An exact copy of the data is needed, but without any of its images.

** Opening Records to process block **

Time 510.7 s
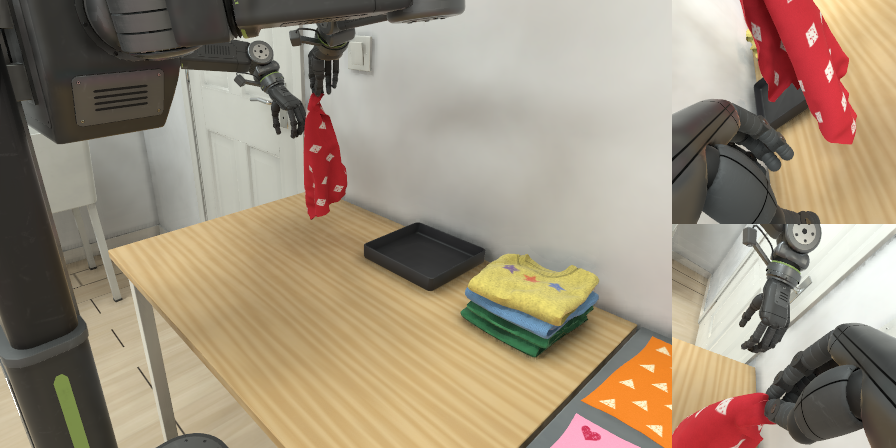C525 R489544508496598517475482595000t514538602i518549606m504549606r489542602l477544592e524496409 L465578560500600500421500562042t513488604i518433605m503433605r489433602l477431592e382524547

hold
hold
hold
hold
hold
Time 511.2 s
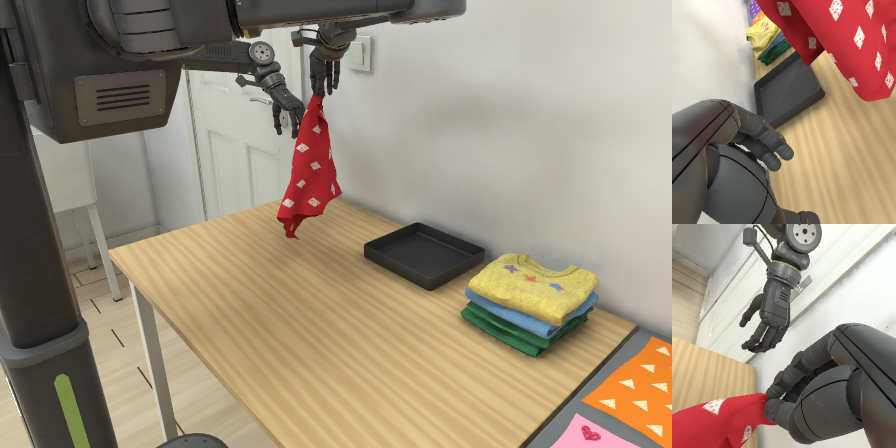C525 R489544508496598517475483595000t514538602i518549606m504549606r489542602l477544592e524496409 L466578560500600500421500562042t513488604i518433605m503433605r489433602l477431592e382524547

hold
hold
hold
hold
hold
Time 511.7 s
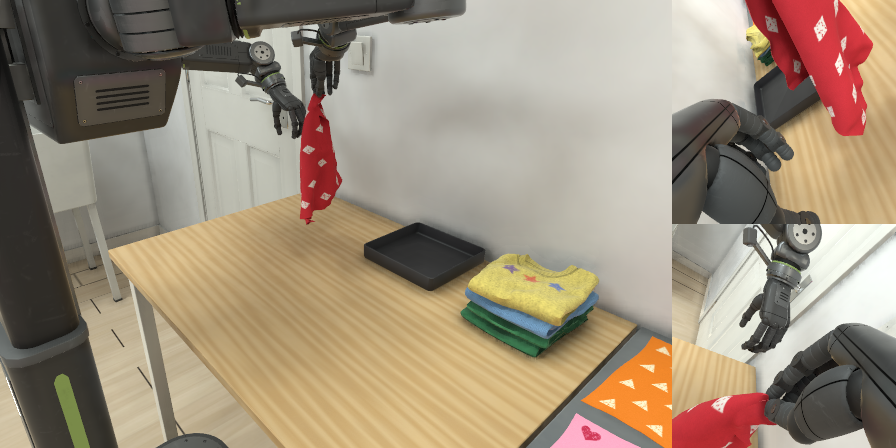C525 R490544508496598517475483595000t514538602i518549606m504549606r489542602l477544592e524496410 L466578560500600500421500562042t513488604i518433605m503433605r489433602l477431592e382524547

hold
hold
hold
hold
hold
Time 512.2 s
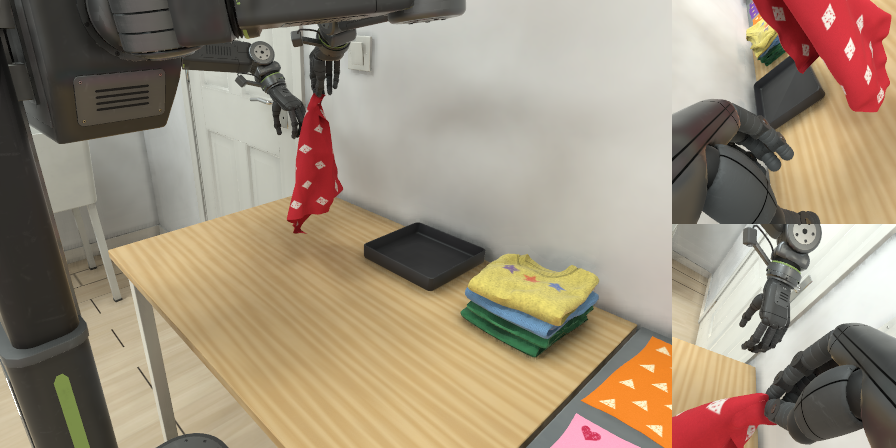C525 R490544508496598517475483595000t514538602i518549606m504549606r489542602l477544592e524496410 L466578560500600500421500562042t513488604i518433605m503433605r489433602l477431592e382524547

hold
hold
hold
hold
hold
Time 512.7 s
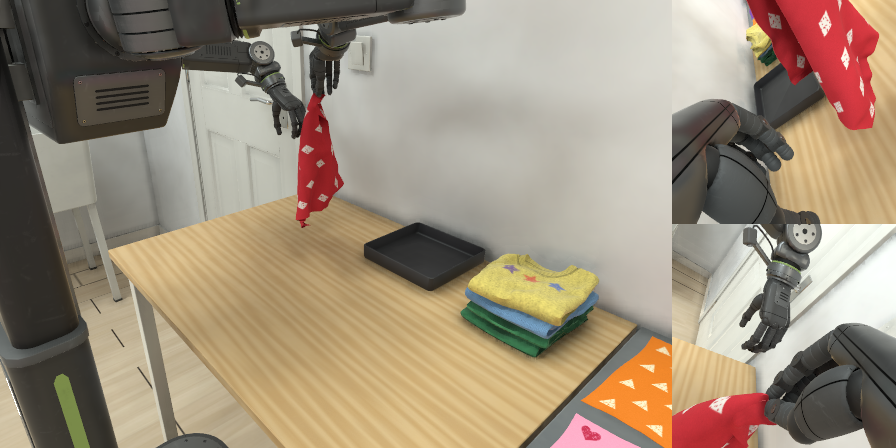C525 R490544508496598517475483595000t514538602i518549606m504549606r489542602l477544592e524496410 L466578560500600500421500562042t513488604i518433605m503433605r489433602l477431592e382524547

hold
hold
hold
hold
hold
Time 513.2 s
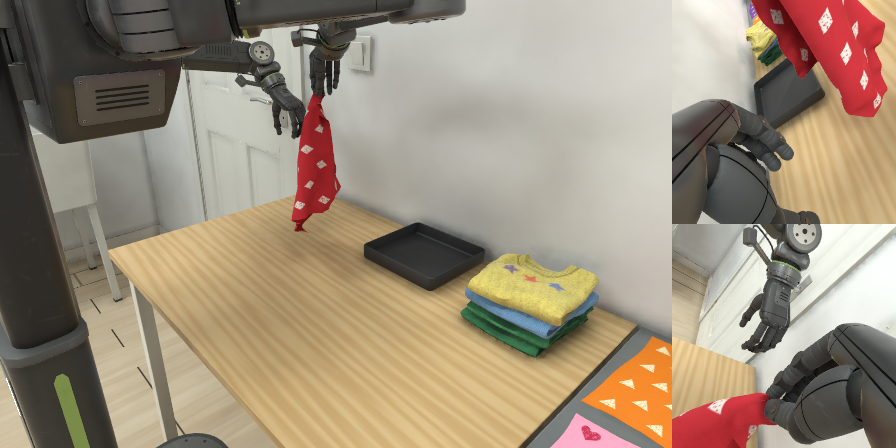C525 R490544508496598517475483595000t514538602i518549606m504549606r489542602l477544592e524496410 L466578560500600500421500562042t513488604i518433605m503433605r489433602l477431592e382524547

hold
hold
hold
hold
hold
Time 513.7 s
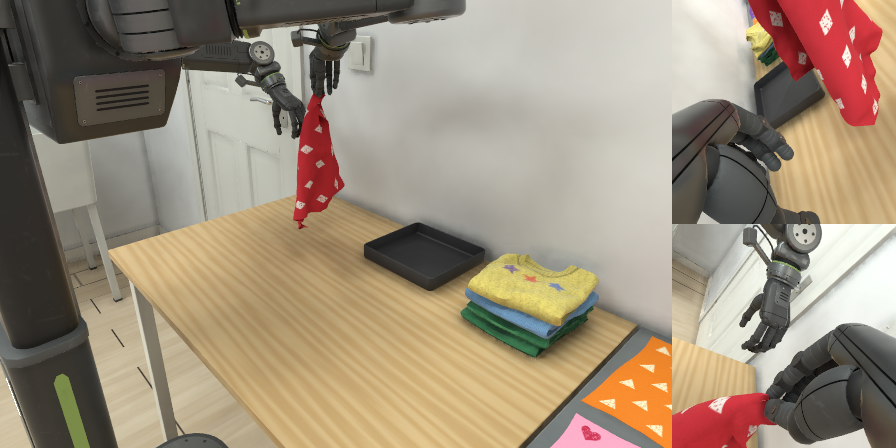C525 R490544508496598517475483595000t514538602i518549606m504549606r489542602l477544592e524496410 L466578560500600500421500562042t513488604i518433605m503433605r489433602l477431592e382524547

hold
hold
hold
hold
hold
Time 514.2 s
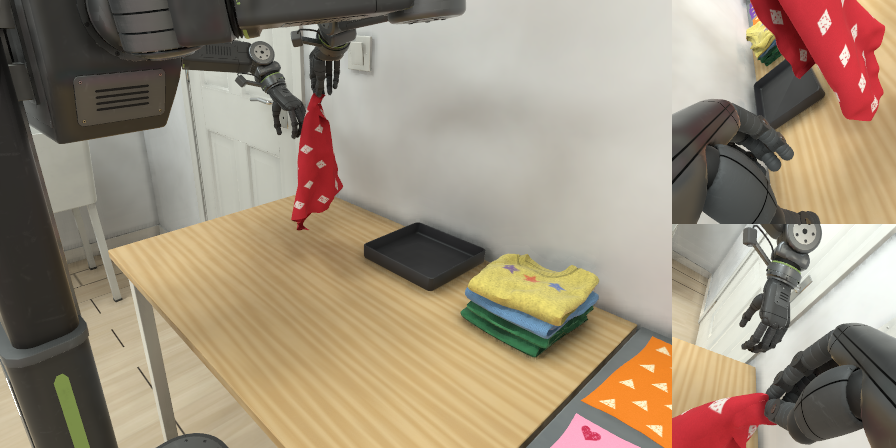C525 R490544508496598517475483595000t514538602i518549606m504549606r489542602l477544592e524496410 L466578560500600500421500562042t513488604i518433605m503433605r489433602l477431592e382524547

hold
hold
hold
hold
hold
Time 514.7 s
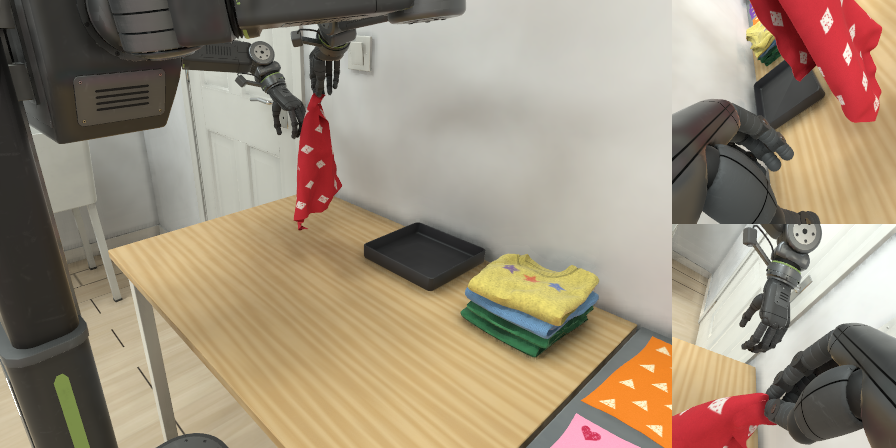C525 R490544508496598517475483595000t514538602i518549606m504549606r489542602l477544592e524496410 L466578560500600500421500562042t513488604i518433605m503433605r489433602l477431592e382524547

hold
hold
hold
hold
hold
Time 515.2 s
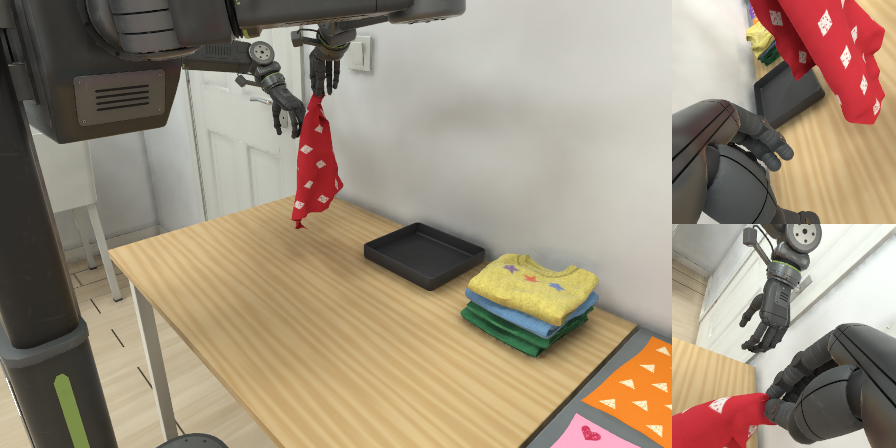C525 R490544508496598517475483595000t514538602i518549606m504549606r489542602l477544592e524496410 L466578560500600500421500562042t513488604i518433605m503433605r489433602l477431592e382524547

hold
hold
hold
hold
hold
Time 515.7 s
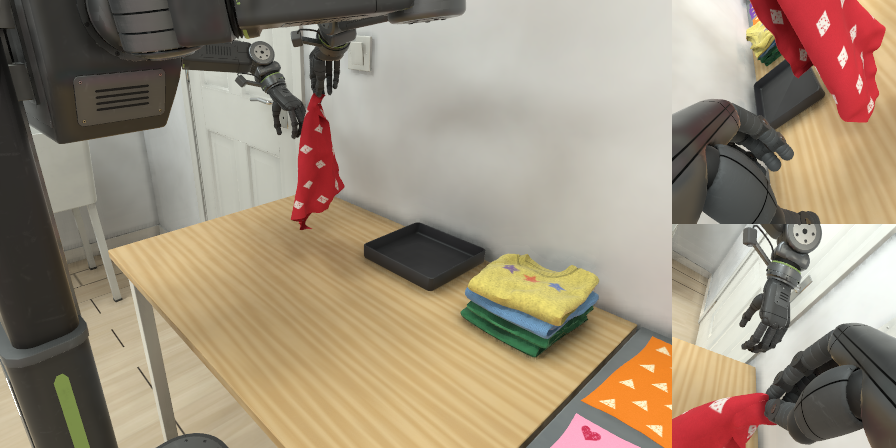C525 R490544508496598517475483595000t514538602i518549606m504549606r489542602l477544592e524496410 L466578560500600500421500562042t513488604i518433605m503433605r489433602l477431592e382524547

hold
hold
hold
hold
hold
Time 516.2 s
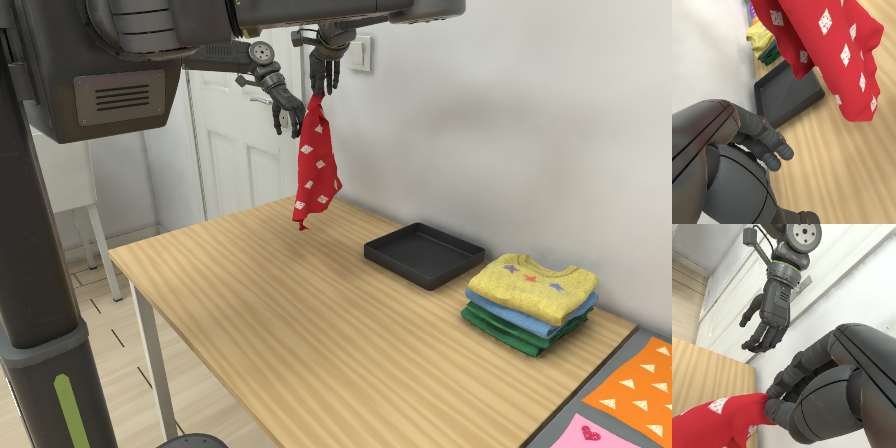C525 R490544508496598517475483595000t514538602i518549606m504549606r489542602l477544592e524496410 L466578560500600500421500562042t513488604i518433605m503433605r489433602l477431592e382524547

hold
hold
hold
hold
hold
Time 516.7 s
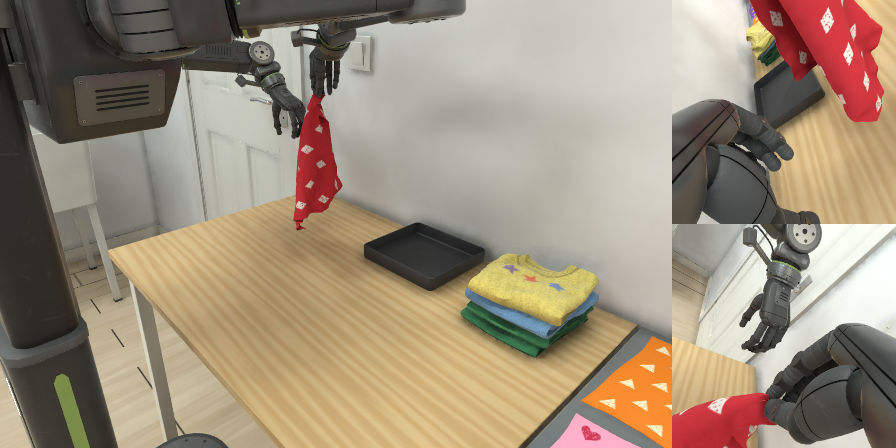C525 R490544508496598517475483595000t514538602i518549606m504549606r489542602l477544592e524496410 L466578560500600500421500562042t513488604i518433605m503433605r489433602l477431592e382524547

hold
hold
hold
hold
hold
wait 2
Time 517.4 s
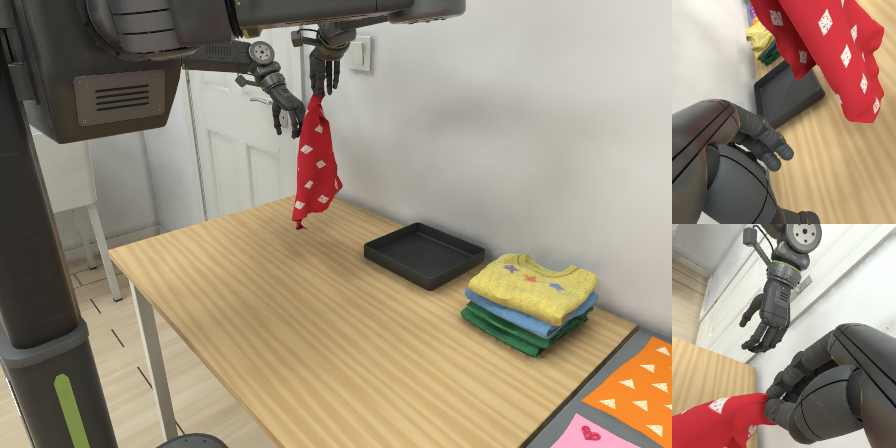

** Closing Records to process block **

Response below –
Time 510.7 s
C525 R489544508496598517475482595000t514538602i518549606m504549606r489542602l477544592e524496409 L465578560500600500421500562042t513488604i518433605m503433605r489433602l477431592e382524547

hold
hold
hold
hold
hold
Time 511.2 s
C525 R489544508496598517475483595000t514538602i518549606m504549606r489542602l477544592e524496409 L466578560500600500421500562042t513488604i518433605m503433605r489433602l477431592e382524547

hold
hold
hold
hold
hold
Time 511.7 s
C525 R490544508496598517475483595000t514538602i518549606m504549606r489542602l477544592e524496410 L466578560500600500421500562042t513488604i518433605m503433605r489433602l477431592e382524547

hold
hold
hold
hold
hold
Time 512.2 s
C525 R490544508496598517475483595000t514538602i518549606m504549606r489542602l477544592e524496410 L466578560500600500421500562042t513488604i518433605m503433605r489433602l477431592e382524547

hold
hold
hold
hold
hold
Time 512.7 s
C525 R490544508496598517475483595000t514538602i518549606m504549606r489542602l477544592e524496410 L466578560500600500421500562042t513488604i518433605m503433605r489433602l477431592e382524547

hold
hold
hold
hold
hold
Time 513.2 s
C525 R490544508496598517475483595000t514538602i518549606m504549606r489542602l477544592e524496410 L466578560500600500421500562042t513488604i518433605m503433605r489433602l477431592e382524547

hold
hold
hold
hold
hold
Time 513.7 s
C525 R490544508496598517475483595000t514538602i518549606m504549606r489542602l477544592e524496410 L466578560500600500421500562042t513488604i518433605m503433605r489433602l477431592e382524547

hold
hold
hold
hold
hold
Time 514.2 s
C525 R490544508496598517475483595000t514538602i518549606m504549606r489542602l477544592e524496410 L466578560500600500421500562042t513488604i518433605m503433605r489433602l477431592e382524547

hold
hold
hold
hold
hold
Time 514.7 s
C525 R490544508496598517475483595000t514538602i518549606m504549606r489542602l477544592e524496410 L466578560500600500421500562042t513488604i518433605m503433605r489433602l477431592e382524547

hold
hold
hold
hold
hold
Time 515.2 s
C525 R490544508496598517475483595000t514538602i518549606m504549606r489542602l477544592e524496410 L466578560500600500421500562042t513488604i518433605m503433605r489433602l477431592e382524547

hold
hold
hold
hold
hold
Time 515.7 s
C525 R490544508496598517475483595000t514538602i518549606m504549606r489542602l477544592e524496410 L466578560500600500421500562042t513488604i518433605m503433605r489433602l477431592e382524547

hold
hold
hold
hold
hold
Time 516.2 s
C525 R490544508496598517475483595000t514538602i518549606m504549606r489542602l477544592e524496410 L466578560500600500421500562042t513488604i518433605m503433605r489433602l477431592e382524547

hold
hold
hold
hold
hold
Time 516.7 s
C525 R490544508496598517475483595000t514538602i518549606m504549606r489542602l477544592e524496410 L466578560500600500421500562042t513488604i518433605m503433605r489433602l477431592e382524547

hold
hold
hold
hold
hold
wait 2
Time 517.4 s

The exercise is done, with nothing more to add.